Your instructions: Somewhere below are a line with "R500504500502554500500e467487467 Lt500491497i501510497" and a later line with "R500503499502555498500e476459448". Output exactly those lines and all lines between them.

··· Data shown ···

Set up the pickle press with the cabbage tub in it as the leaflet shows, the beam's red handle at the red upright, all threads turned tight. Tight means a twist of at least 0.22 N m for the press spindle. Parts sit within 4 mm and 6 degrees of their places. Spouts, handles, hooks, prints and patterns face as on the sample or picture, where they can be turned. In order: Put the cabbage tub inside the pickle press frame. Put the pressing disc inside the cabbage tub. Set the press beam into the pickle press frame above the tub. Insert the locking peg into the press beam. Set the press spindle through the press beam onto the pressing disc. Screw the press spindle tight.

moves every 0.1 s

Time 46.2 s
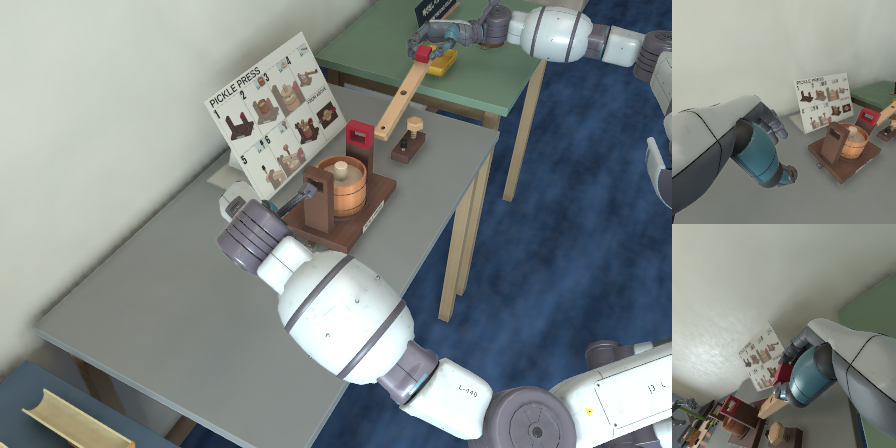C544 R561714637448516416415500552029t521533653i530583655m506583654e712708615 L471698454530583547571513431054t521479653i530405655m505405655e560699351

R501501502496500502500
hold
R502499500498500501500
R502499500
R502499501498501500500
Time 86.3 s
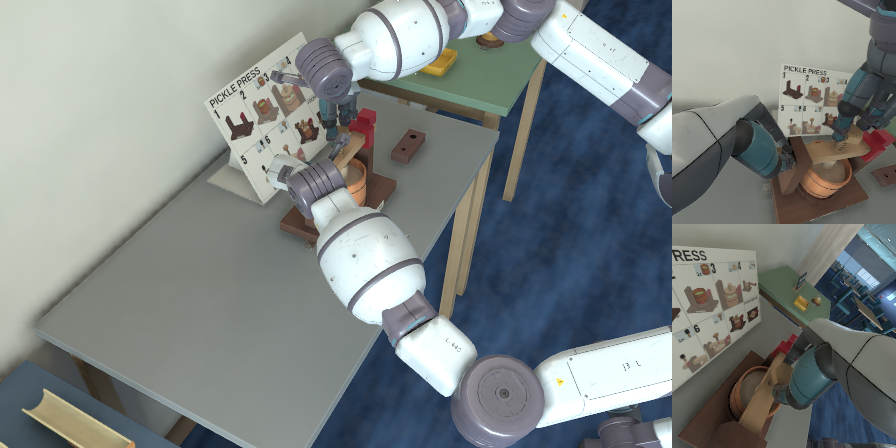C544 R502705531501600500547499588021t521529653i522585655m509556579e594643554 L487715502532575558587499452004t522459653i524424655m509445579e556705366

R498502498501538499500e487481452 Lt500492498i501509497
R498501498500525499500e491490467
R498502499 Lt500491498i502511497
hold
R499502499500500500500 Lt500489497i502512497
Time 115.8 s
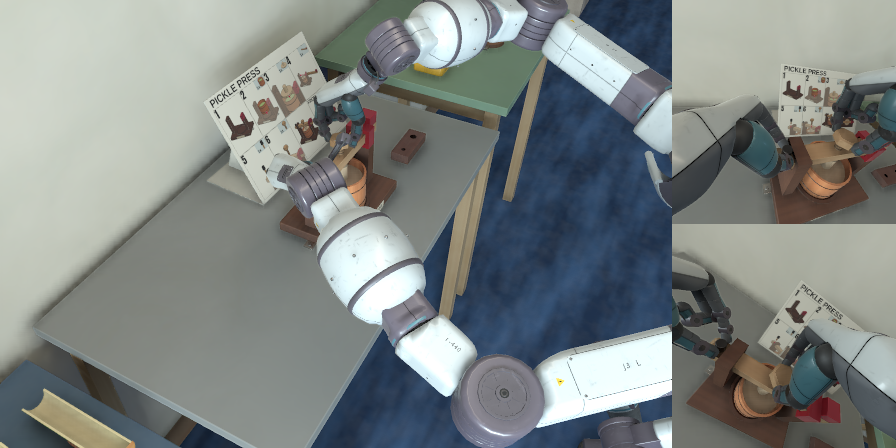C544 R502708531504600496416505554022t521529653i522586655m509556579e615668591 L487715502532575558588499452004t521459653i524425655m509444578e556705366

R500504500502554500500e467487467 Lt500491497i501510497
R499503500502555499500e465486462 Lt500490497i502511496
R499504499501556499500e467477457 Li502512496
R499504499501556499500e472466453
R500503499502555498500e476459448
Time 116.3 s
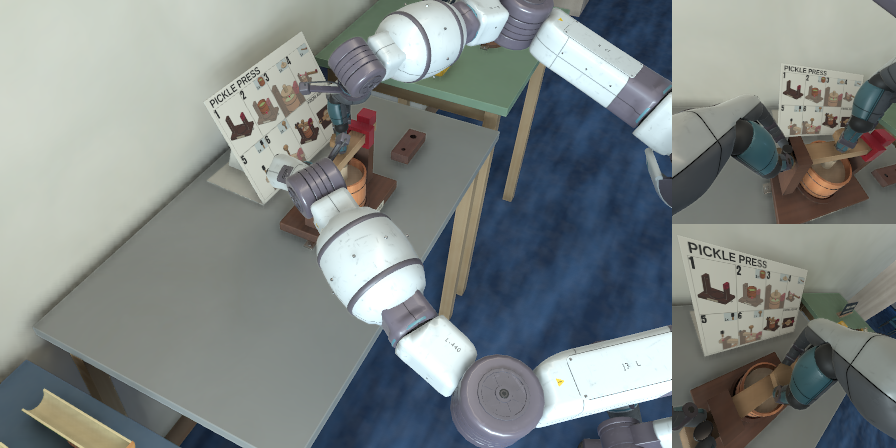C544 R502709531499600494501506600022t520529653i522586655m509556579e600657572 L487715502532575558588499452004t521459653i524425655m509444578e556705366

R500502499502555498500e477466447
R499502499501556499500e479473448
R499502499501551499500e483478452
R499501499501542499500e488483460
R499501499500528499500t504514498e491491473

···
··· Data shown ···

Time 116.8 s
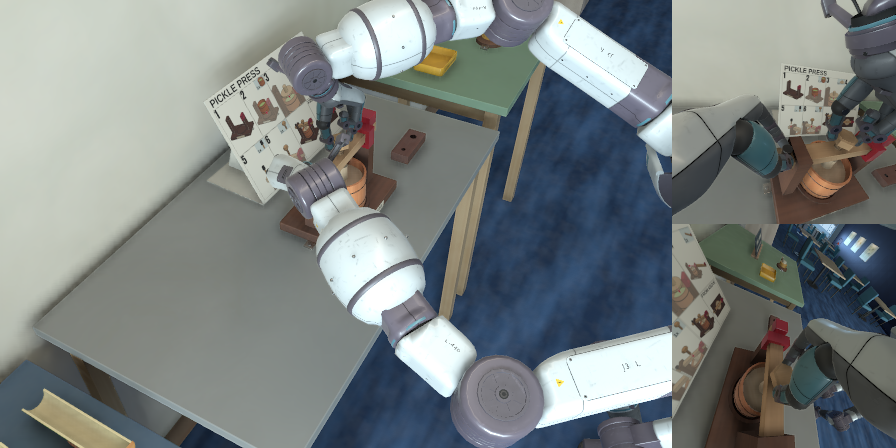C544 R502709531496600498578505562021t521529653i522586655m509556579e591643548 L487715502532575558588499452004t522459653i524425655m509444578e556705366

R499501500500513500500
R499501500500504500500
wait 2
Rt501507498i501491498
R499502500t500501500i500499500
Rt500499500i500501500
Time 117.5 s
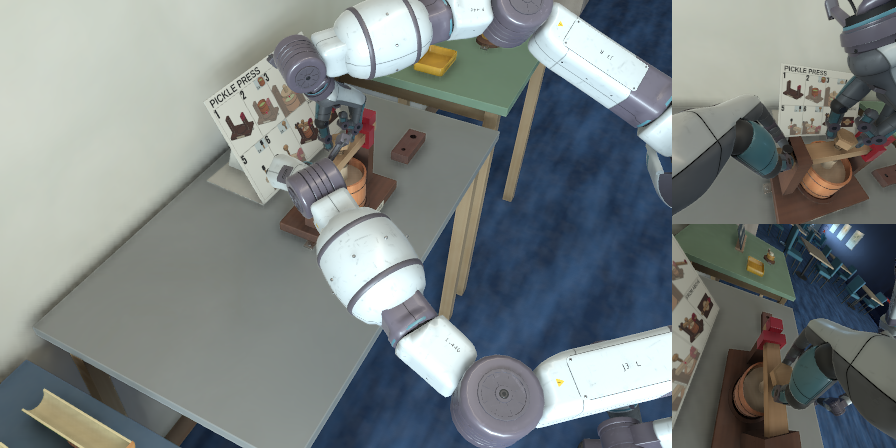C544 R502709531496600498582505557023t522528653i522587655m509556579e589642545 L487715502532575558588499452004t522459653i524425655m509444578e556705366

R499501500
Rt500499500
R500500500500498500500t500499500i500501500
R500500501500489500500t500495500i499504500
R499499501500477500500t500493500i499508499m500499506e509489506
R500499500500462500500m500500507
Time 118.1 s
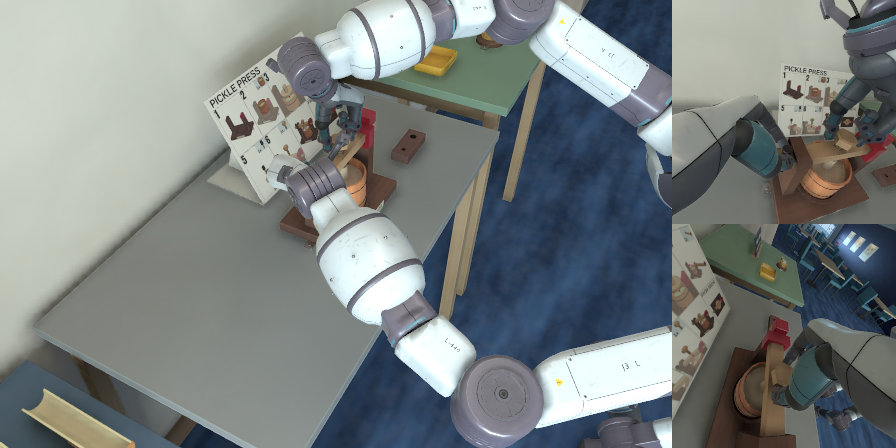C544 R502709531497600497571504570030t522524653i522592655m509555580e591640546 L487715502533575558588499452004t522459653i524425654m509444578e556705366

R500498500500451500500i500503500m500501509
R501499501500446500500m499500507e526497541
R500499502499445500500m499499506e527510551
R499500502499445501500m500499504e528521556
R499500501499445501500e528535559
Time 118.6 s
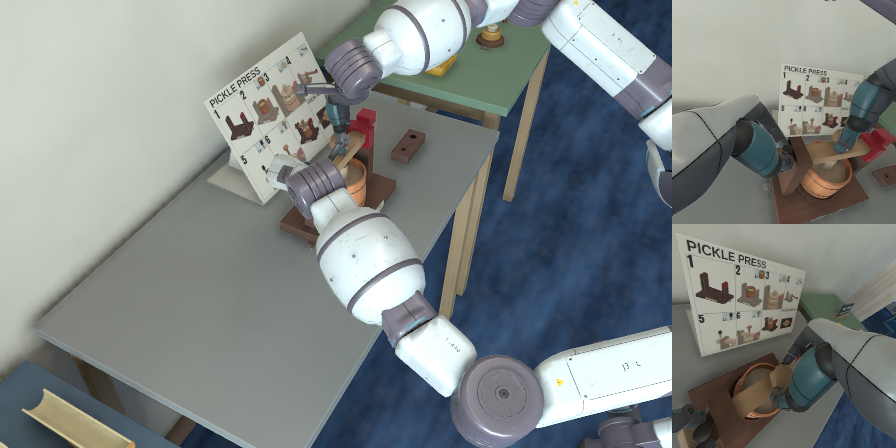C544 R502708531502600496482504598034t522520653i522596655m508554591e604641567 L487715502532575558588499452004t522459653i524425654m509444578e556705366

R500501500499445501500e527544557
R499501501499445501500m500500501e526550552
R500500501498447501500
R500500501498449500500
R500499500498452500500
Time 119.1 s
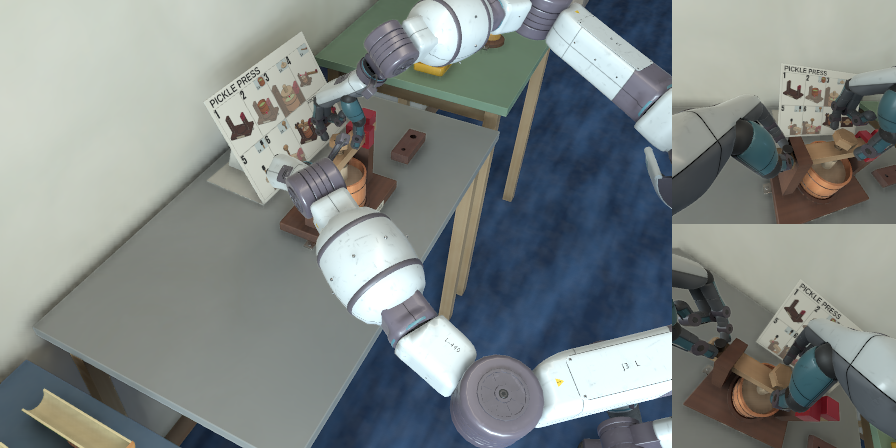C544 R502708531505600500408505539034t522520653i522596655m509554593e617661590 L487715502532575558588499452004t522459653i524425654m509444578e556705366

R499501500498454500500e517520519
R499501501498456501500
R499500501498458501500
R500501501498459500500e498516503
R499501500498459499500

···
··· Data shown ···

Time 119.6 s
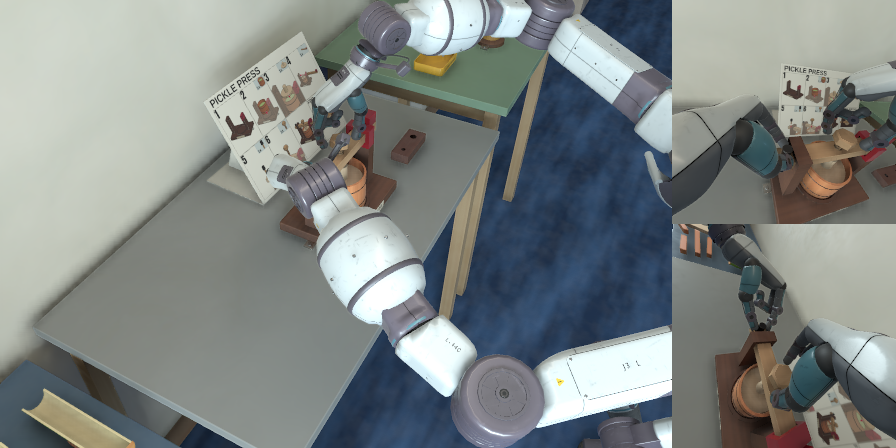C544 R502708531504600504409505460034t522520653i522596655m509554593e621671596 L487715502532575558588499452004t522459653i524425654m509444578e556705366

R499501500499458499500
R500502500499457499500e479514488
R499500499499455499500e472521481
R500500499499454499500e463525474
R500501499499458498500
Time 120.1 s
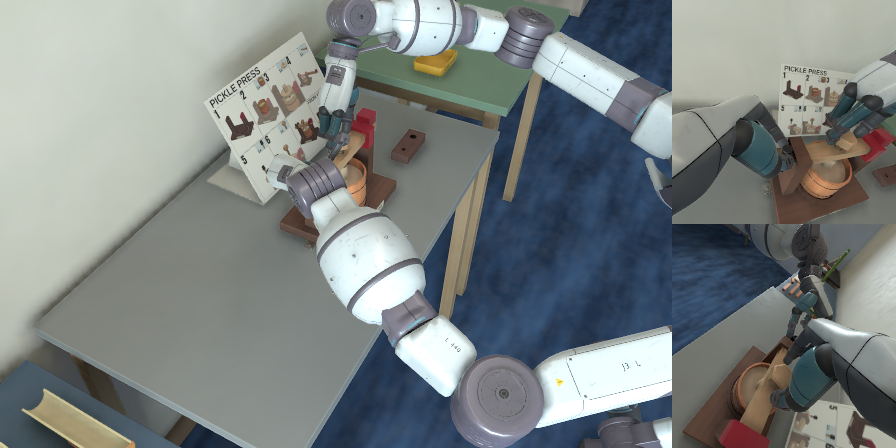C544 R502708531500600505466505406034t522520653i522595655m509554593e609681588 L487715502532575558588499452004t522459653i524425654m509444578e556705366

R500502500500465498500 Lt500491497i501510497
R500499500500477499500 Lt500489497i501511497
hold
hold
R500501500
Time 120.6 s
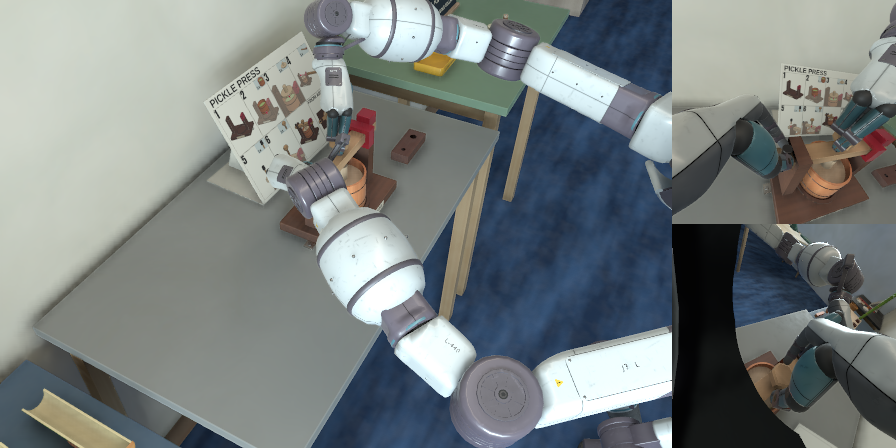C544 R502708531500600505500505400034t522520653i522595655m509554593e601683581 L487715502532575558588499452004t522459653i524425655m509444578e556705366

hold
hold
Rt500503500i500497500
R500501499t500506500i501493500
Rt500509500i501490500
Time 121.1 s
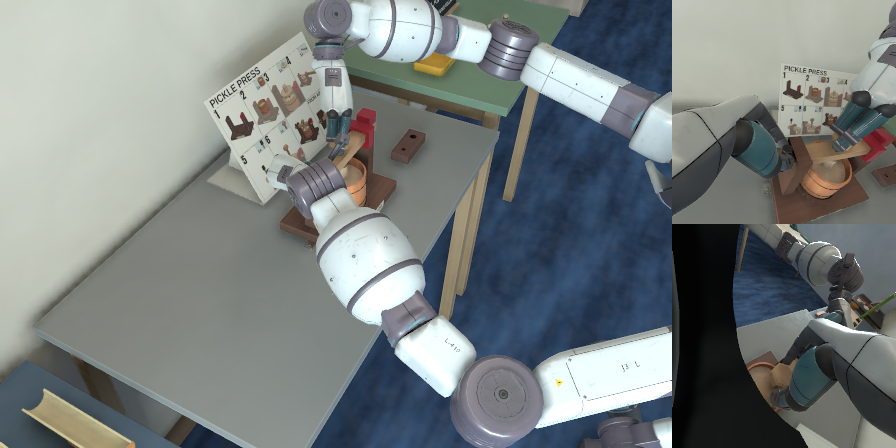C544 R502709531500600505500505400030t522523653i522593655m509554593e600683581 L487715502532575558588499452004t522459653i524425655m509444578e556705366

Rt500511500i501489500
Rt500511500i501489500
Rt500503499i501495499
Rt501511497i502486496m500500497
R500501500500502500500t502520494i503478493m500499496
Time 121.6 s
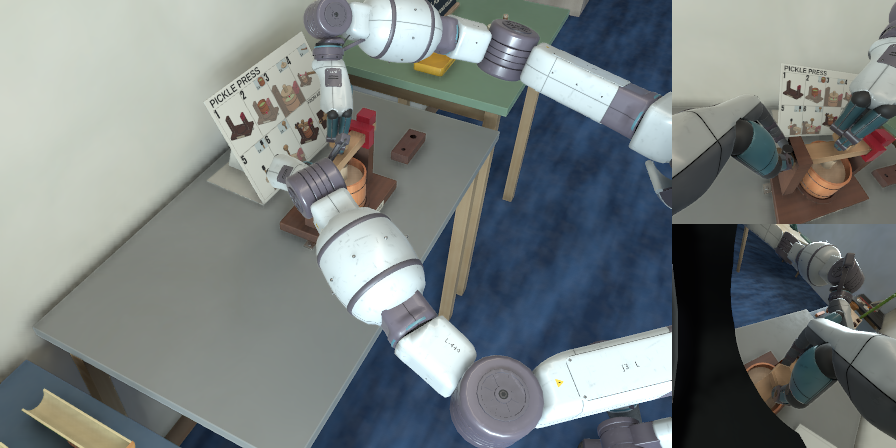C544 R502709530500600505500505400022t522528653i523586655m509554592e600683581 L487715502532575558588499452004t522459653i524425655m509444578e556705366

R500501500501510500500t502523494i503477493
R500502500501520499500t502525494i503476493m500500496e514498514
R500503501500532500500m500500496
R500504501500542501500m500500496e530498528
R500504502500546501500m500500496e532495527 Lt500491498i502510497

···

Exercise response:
R500504500502554500500e467487467 Lt500491497i501510497
R499503500502555499500e465486462 Lt500490497i502511496
R499504499501556499500e467477457 Li502512496
R499504499501556499500e472466453
R500503499502555498500e476459448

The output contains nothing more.